Erst Platz 1 in der Gruppe mit Kroatien, Belgien und Kanada – und nun Spanien, den heissen Titelfavoriten, aus dem Turnier gekegelt. Marokko überrascht in Katar die ganze Fussball-Welt.

Angeführt wird das Land von einem «Siebe-Siech»! Hakim Ziyech (29), Edel-Reservist bei Chelsea, Dickschädel, Trickser, Freigeist, Reizfigur. Mit seinen Füssen verzaubert er, mit seiner Art eckt er an. Immer wieder mal gern bei Trainern, Klubs und Fans. «Ich sage, was ich denke», sagte er einst der holländischen Zeitung «De Volkskrant», «schwierige Typen setzen sich meistens durch. Die Ja-Sager schaffen es nicht.»

Das jüngste von neun Kindern einer marokkanischen Einwanderer-Familie in der holländischen Stadt Dronten hats geschafft. Dass er das Kicken auf der Strasse lernte, sieht man. Instinkt und Technik sind seine Waffen geblieben.

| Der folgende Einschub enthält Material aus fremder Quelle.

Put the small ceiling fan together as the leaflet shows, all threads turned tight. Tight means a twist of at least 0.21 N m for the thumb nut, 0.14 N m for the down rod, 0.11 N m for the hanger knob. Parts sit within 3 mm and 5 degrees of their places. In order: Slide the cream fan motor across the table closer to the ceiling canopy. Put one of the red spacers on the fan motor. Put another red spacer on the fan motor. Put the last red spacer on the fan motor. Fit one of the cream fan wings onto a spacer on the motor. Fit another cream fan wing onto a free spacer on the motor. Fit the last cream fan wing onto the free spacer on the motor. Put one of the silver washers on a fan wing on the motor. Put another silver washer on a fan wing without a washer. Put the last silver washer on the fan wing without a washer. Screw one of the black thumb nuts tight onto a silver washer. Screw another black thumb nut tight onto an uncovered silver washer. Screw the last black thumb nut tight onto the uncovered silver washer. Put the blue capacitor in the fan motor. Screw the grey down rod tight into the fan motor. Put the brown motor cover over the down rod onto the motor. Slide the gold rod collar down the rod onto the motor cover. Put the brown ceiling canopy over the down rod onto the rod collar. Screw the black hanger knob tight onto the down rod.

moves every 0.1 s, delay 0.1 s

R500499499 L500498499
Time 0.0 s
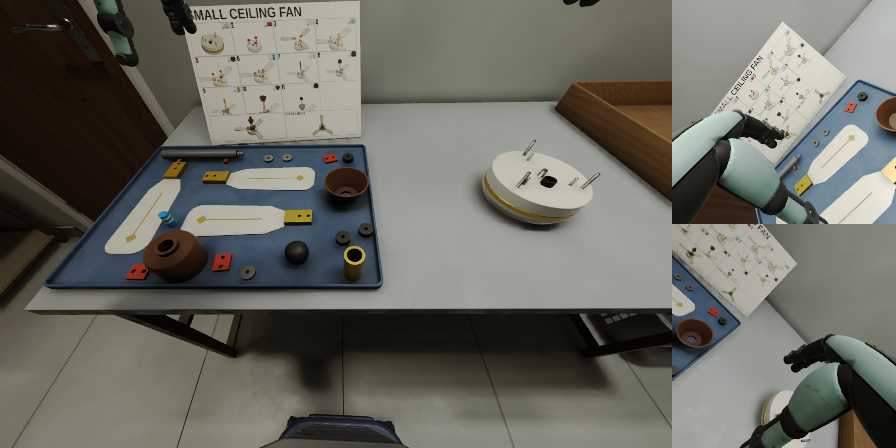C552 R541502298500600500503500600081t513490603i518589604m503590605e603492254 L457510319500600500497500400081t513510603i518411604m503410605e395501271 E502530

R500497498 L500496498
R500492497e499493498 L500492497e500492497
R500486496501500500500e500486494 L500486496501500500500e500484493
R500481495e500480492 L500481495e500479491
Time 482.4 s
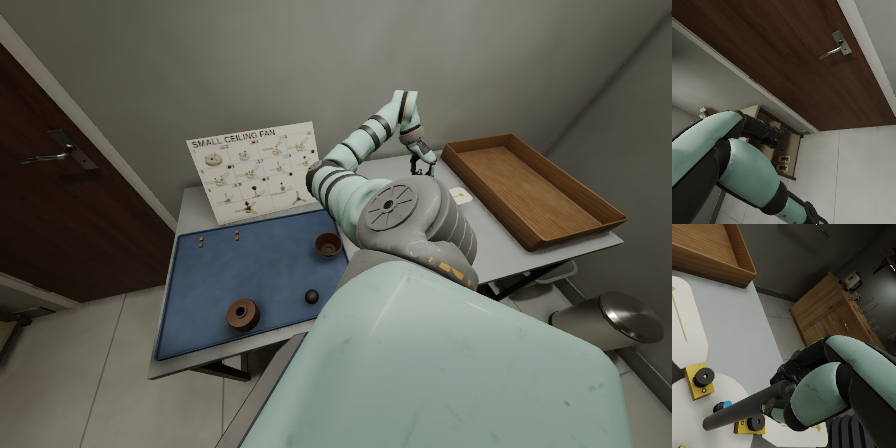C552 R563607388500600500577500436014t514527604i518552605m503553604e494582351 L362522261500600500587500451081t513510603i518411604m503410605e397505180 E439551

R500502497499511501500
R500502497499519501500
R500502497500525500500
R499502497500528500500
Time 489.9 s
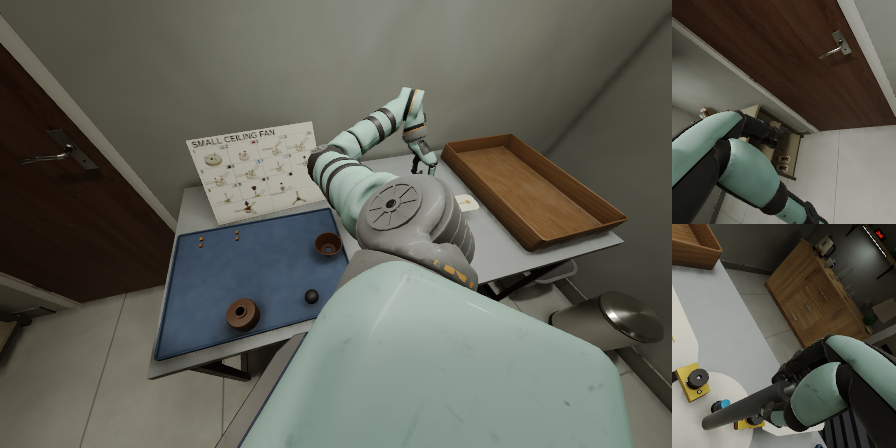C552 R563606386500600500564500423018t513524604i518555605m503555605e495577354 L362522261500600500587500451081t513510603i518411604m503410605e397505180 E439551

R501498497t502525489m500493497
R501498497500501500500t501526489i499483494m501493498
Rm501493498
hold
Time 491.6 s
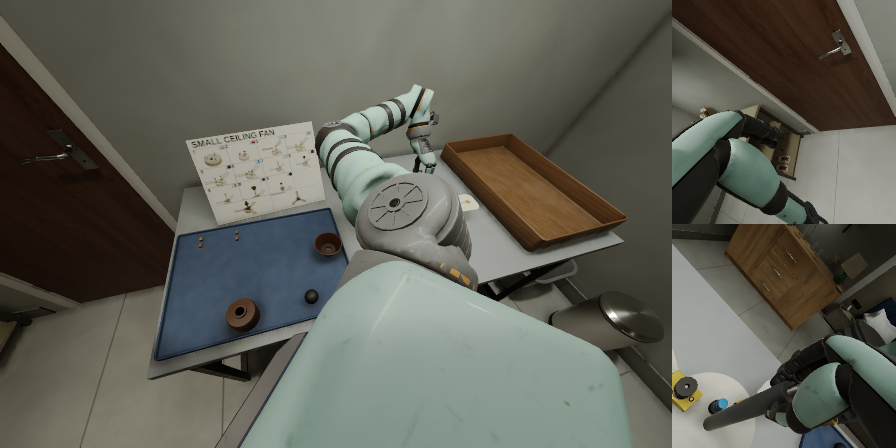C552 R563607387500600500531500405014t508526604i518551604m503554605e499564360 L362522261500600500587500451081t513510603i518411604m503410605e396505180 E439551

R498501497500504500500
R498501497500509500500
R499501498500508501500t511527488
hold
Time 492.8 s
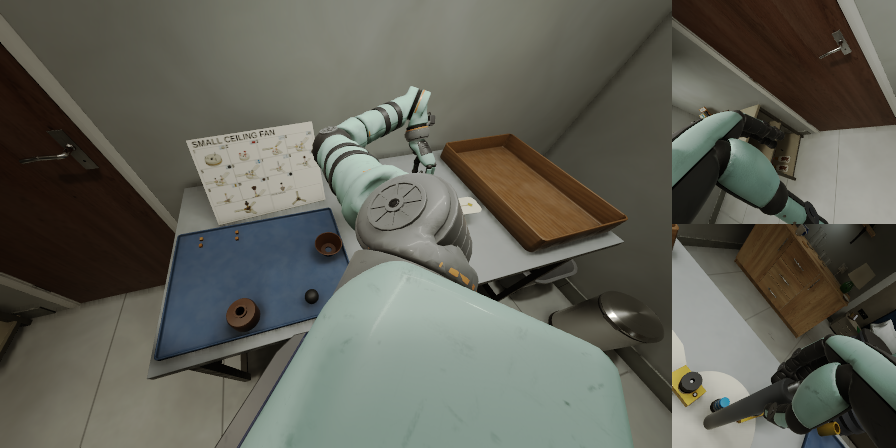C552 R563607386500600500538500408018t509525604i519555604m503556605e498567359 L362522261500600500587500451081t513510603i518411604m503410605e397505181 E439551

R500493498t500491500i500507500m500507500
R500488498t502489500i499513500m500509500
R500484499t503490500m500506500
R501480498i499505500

«Ich gab einen Scheiss auf diese Welt»

Dabei wäre dieser wunderbare Kicker dem Fussball fast entglitten. Als Zehnjähriger verliert er seinen Vater. «Es war kurz nach Weihnachten», erzählte Ziyech im «Algemeen Dagblad», «mein Vater lag sehr krank im Wohnzimmer. Ich wollte bei ihm bleiben, ging erst um Mitternacht ins Bett. Stunden später hörte ich meine Familie weinen. Da war mein Vater tot.»

Den Verlust spürt er erst Jahre später, als er bei den Junioren von Heerenveen spielt und andere Väter sieht, wie sie mit ihren Kindern mitfiebern. Der Teenager gerät auf die schiefe Bahn. «Ich gab einen Scheiss auf diese Welt. Ich ging nicht mehr zur Schule. Fussball interessierte mich nicht mehr. Ich war total verloren.» Er soll in dieser Zeit Drogen konsumiert, viel geraucht und getrunken haben. Mit Hilfe seiner Jugendtrainer und Aziz Doufikar, dem ersten marokkanischen Fussballprofi in Holland und Ziyechs Mentor, findet der Hochbegabte zurück auf den Fussballplatz.

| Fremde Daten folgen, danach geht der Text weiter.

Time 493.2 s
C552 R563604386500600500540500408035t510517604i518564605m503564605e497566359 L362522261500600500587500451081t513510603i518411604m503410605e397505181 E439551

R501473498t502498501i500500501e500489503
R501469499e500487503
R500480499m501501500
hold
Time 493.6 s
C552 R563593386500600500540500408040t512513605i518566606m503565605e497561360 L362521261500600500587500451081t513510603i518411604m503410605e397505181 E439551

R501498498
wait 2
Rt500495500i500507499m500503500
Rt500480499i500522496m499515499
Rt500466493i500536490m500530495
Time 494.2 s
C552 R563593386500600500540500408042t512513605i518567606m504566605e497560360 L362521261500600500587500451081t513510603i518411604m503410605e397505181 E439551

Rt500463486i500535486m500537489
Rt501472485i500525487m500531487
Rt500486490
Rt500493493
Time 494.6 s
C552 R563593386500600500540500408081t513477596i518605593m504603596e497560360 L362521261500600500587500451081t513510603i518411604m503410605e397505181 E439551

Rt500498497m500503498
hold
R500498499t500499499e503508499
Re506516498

Zyech: Lieber Marokko als Holland

Mit 19 debütiert er bei den Profis von Heerenveen. Weil ihn danach aber Trainer und Hollands Fussball-Ikone Marco Van Basten wieder in den Nachwuchs schickte, legte er sich mit ihm an. «Van Basten ist ein grosser Name, aber kein Top-Trainer …», sagt Ziyech als 20-Jähriger.

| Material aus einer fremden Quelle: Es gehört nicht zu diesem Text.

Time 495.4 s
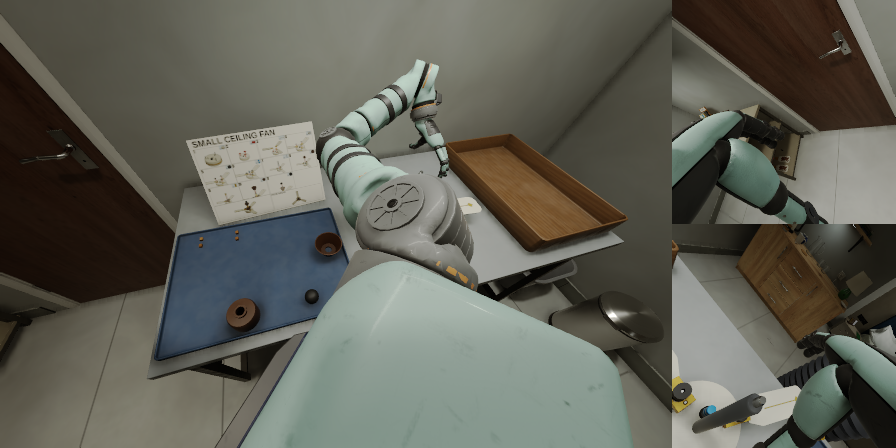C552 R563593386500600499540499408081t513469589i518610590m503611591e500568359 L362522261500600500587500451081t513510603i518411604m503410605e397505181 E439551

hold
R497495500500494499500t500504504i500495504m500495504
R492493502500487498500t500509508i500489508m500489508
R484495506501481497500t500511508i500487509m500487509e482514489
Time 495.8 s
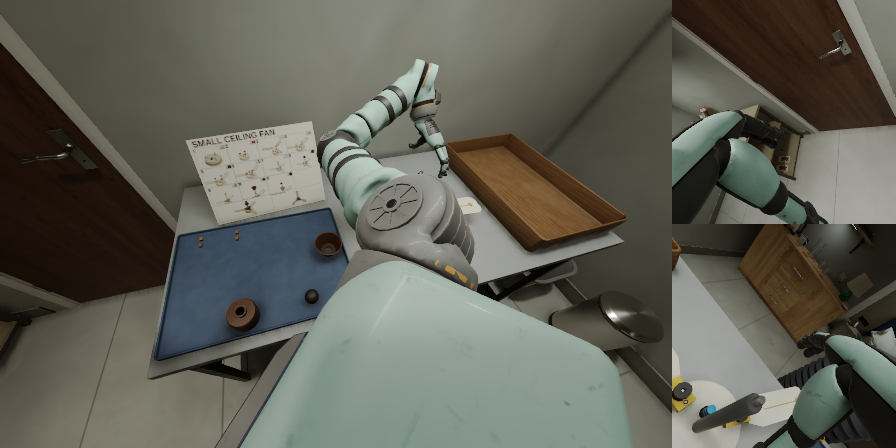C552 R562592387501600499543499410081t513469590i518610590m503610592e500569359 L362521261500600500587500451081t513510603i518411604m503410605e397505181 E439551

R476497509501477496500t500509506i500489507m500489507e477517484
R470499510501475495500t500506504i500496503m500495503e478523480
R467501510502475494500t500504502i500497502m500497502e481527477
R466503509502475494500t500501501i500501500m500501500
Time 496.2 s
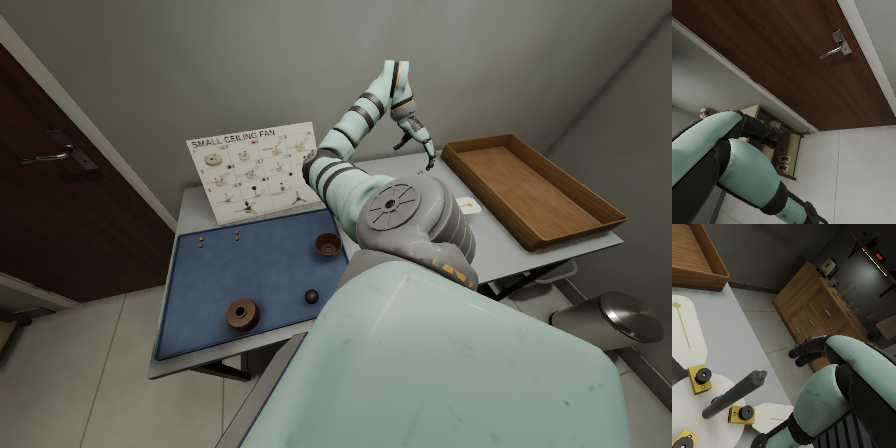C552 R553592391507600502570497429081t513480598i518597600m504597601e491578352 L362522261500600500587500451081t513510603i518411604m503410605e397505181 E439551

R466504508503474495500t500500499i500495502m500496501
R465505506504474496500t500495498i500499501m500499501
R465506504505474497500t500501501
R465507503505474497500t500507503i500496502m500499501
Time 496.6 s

Über Twente Enschede wechselt Ziyech 2016 zu Ajax Amsterdam. Da hat er endlich die Mitspieler, die er sich wünscht. Ajax gewinnt 2019 das Double und stösst in der Champions League bis ins Halbfinale vor. Dass er sich 2015 für Marokko und gegen Holland entscheidet, kommt nicht überall gut an. Van Basten wettert: «Wie kann man so blöd sein und Marokko Holland vorziehen?» Ziyech spricht von einem Herz-Entscheid.

Dennoch hätte Ziyech fast diese WM verpasst. Denn Anfang Jahr verzofft er sich mit Marokkos Nationaltrainer Vahid Halilhodzic. Doch weil im August der Bosnier durch Walid Regragui ersetzt wird, kehrt der begnadete Linksfuss für die WM zurück.